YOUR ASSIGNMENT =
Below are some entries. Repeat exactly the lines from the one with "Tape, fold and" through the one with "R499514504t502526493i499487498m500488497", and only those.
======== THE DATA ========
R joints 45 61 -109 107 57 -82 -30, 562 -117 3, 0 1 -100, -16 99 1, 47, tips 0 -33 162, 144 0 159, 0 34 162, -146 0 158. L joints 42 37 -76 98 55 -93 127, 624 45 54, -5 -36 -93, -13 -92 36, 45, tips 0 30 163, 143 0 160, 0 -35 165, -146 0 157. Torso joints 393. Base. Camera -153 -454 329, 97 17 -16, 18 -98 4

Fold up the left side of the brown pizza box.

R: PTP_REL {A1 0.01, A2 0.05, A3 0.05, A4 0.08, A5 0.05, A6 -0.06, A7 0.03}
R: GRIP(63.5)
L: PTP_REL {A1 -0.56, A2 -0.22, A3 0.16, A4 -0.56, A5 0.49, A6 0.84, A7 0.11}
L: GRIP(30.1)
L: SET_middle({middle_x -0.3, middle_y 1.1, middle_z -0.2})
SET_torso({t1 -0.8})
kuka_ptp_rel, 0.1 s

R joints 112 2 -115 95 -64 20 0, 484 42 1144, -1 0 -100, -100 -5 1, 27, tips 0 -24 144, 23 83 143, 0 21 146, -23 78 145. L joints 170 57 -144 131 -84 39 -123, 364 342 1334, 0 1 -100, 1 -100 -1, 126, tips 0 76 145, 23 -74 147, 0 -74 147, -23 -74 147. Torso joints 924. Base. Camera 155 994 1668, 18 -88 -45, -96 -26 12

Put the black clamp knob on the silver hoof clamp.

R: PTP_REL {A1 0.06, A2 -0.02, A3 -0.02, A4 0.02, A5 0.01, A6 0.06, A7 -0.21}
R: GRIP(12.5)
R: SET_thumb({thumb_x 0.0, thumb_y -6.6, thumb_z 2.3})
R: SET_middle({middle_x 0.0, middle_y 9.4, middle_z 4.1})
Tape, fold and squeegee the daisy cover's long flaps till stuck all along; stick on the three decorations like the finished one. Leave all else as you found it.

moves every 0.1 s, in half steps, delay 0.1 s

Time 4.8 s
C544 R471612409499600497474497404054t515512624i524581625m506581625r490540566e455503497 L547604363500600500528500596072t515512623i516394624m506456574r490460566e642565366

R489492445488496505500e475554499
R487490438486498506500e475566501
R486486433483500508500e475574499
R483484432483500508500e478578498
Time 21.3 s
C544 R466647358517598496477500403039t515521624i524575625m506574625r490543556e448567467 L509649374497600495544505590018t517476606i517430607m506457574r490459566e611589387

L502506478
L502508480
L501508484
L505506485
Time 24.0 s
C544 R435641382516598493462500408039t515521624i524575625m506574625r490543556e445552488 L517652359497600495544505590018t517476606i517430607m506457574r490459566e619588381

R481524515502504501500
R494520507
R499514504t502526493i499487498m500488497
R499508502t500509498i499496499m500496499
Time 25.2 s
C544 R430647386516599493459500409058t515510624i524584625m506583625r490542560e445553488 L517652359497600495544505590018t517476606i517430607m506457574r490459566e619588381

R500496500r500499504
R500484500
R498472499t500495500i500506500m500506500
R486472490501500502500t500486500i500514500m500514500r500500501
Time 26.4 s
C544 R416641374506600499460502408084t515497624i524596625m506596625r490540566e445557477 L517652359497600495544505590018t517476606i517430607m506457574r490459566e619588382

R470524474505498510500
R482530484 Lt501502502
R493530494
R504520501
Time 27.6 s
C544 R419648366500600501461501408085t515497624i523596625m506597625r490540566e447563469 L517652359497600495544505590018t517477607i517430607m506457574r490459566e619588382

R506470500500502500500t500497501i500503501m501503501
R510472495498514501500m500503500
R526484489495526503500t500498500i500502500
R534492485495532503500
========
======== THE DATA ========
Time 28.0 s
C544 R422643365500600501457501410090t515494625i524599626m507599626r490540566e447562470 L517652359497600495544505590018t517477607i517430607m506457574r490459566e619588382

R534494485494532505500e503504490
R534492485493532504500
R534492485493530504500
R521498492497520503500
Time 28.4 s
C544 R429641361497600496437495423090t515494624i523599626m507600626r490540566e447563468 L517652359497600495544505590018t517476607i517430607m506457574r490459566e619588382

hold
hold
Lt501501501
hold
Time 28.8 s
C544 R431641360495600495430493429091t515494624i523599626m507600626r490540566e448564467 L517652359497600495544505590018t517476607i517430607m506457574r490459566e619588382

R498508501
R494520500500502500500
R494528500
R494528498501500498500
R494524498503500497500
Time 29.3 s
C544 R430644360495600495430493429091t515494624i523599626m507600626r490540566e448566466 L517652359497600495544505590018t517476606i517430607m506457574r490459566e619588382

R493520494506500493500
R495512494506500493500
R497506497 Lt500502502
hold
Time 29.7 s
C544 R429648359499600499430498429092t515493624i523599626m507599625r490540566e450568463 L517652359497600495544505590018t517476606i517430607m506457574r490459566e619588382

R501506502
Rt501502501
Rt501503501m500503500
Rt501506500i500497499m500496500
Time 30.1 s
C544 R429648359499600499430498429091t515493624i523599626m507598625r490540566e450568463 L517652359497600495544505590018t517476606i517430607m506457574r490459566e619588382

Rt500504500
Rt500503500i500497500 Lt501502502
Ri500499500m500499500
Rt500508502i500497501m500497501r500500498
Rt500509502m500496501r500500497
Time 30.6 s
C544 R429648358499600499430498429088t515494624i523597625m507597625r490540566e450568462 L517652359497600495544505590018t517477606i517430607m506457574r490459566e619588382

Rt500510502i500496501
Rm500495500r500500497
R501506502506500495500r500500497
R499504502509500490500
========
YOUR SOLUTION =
Tape, fold and squeegee the daisy cover's long flaps till stuck all along; stick on the three decorations like the finished one. Leave all else as you found it.

moves every 0.1 s, in half steps, delay 0.1 s

Time 4.8 s
C544 R471612409499600497474497404054t515512624i524581625m506581625r490540566e455503497 L547604363500600500528500596072t515512623i516394624m506456574r490460566e642565366

R489492445488496505500e475554499
R487490438486498506500e475566501
R486486433483500508500e475574499
R483484432483500508500e478578498
Time 21.3 s
C544 R466647358517598496477500403039t515521624i524575625m506574625r490543556e448567467 L509649374497600495544505590018t517476606i517430607m506457574r490459566e611589387

L502506478
L502508480
L501508484
L505506485
Time 24.0 s
C544 R435641382516598493462500408039t515521624i524575625m506574625r490543556e445552488 L517652359497600495544505590018t517476606i517430607m506457574r490459566e619588381

R481524515502504501500
R494520507
R499514504t502526493i499487498m500488497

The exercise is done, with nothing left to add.